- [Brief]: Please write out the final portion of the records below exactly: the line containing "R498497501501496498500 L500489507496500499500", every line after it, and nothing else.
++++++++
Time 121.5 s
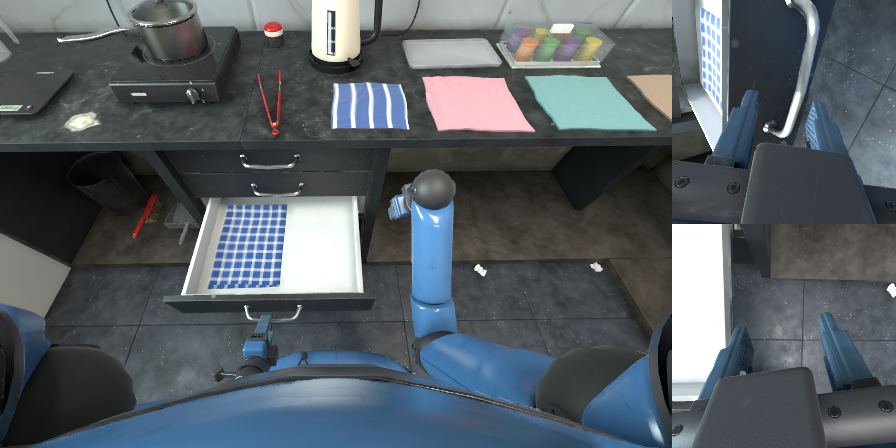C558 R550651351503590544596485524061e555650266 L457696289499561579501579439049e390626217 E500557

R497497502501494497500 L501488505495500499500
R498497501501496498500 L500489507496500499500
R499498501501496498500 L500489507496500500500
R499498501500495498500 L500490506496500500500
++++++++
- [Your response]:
R498497501501496498500 L500489507496500499500
R499498501501496498500 L500489507496500500500
R499498501500495498500 L500490506496500500500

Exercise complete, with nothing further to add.